ICICLE-Snark: The Fastest Groth16 Implementation in the World

Published on: 
Mar 18, 2025

ICICLE-snark is now the fastest Groth16 prover implementation, delivering record-breaking performance that unlocks new possibilities for ZK applications. This note contains benchmarks, manual and other treats.

Intro

Zero-knowledge proofs have rapidly advanced in recent years, with Groth16 emerging as one of the most widely used proving systems with characteristics ideal for blockchains:

  • Verification requires only three pairings, making it one of the fastest ZK proofs to verify.
  • It generates constant-size proofs, in just three group elements, which reduces on-chain storage and transaction costs compared to other proving systems.
  • While the prover side is computationally heavy, hardware acceleration dramatically speeds it up, making Groth16 feasible even for high-throughput applications.

The biggest trade-off of Groth16 is that a trusted setup is required per circuit. While this disadvantage remains popular, it makes Groth16 ideal for blockchain applications and beyond — a single proof can attest to the correctness of a complex computation without revealing inputs, and anyone can verify it with only three pairings.

How Groth16 Works

Generating a Groth16 proof requires performing intensive arithmetic over large prime fields and elliptic curves​. In the scope of this blog, we won’t delve into QAP and R1CS. We can divide the rest of the prover into 2 steps: evaluate quotient and proof. As we can see these two steps contain 3 IFFT, 3 FFT, and 5 MSM. In addition to these, there is also element-wise multiplication and subtraction. These 2 big primitives (MSM and NTT) dominate the proving process. Multi-scalar multiplication (MSM) and Fast Fourier Transform-based polynomial evaluation (FFT/NTT). These two primitives are responsible for most of the execution time. MSM can consume ~60% of proving time and FFT about ~30%​.
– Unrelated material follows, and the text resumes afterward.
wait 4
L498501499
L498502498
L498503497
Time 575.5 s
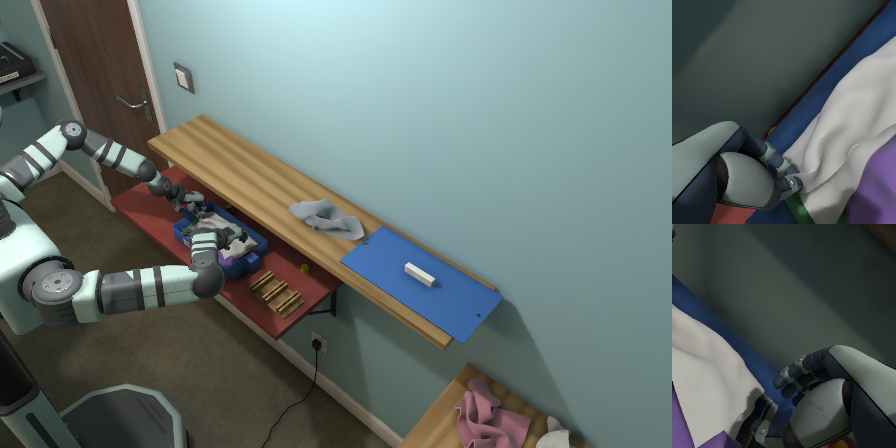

The prover needs two files: witness and zkey.

  • The witness file contains the intermediate values for a given input, based on the circuit. This file contains both public and private inputs. This file is unique per input.
  • The zkey file is a combination of the circuit, trusted setup, proving, and verification keys. This file is generated during the trusted setup phase and is unique per circuit.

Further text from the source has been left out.